First, we need to gain the obfuscated Lua script. I will not provide the method how to intercept the script since this post is about the analysis and deobfuscation.

After gaining the obfuscated Lua script, we can start the analysis.

Obfuscated Lua Script

This is one of the obfuscated Lua scripts that I have gained.

return function(self, player)
    return _G
    ["\u{5F}\u{006C}\u{0049}\u{0069}\u{0049}\u{049}\u{49}\u{049}\u{49}\u{049}\u{0069}\u{69}\u{006C}\u{69}\u{6C}\u{69}\u{06C}\u{49}\u{69}\u{069}\u{006C}\u{49}\u{6C}\u{6C}\u{6C}\u{49}\u{049}\u{49}\u{0049}\u{06C}\u{69}\u{69}\u{49}\u{006C}\u{006C}"]
    ["\u{69}\u{0069}\u{0049}\u{69}\u{6C}\u{49}\u{69}\u{6C}\u{6C}\u{049}\u{049}\u{049}\u{69}\u{006C}\u{0069}\u{6C}\u{6C}\u{006C}\u{6C}\u{6C}\u{6C}\u{49}\u{6C}\u{6C}\u{069}\u{49}\u{6C}\u{49}\u{49}\u{49}\u{049}\u{69}\u{49}\u{49}"]
    [(115026039) - (209161548) + (94135520)](self, player)
end

I have changed the original script to prevent the script from being abused.

In the first glance, you can see that the script is obfuscated. Now, let’s analyze the script.

Let’s see what we can observe from the script.

  1. The script returns a function.
  2. The function takes two arguments, self and player.
  3. The function returns _G object.
  4. The function accesses a table with a key that is obfuscated.
  5. The function calls the accessed table with arguments self and player.
  6. The key is obfuscated with Unicode characters.
  7. The key is obfuscated with a simple calculation.

Restoring Basic Obfuscation

Now, we know that they are accessing a table with a key that is obfuscated. We can restore some parts. For instance, we can restore the key that is obfuscated with Unicode characters and a simple calculation.

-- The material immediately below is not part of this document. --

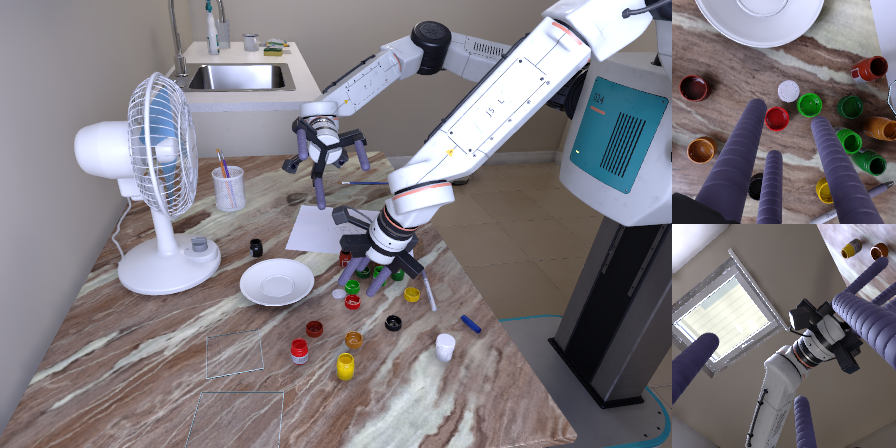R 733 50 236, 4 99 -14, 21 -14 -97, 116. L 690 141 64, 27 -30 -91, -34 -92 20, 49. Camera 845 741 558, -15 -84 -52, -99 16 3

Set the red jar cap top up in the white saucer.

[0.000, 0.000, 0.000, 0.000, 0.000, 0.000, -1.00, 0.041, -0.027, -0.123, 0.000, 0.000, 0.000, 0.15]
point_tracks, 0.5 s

I wrote a simple Python script:

import re

def convert_lua_unicode_to_python(match):
    """Convert a Lua Unicode escape sequence to a Python-compatible Unicode character."""
    lua_sequence = match.group(0)
    hex_sequence = lua_sequence[3:-1]
    char = chr(int(hex_sequence, 16))
    return char

def evaluate_expression(match):
    """Evaluate the arithmetic expression found within parentheses."""
    numbers = [int(match.group(i)) for i in range(1, 6, 2)]
    operators = [match.group(i) for i in range(2, 6, 2)]
    try:
        result = eval(f"{numbers[0]} {operators[0]} {numbers[1]} {operators[1]} {numbers[2]}")
        return f"{result}"
    except Exception as e:
        return match.group(0)

def process_lua_content(content):
    """Process the Lua content, simplifying expressions within brackets and decoding Unicode sequences."""
    content = re.sub(r"\((\d+)\)\s*([+-])\s*\((\d+)\)\s*([+-])\s*\((\d+)\)", evaluate_expression, content)
    content = re.sub(r'\\u\{\w+\}', convert_lua_unicode_to_python, content)
    return content

The idea is simple. We convert the Lua Unicode escape sequences to actual characters and evaluate the arithmetic expressions within parentheses.

Let’s see the result:

return function (self,player)
return _G["_lIiIIIIIIiilililIiilIlllIIIIliiIll"]["iiIilIillIIIilillllllIlliIlIIIIiII"][11](self,player)
end

Now, we can see more clearly. The key is restored. The function returns a function that accesses a table with a key _lIiIIIIIIiilililIiilIlllIIIIliiIll and calls the accessed table with arguments self and player.

Investigating the Table

So, with this information, we can think since it looks like a table so we can guess that the table is a function.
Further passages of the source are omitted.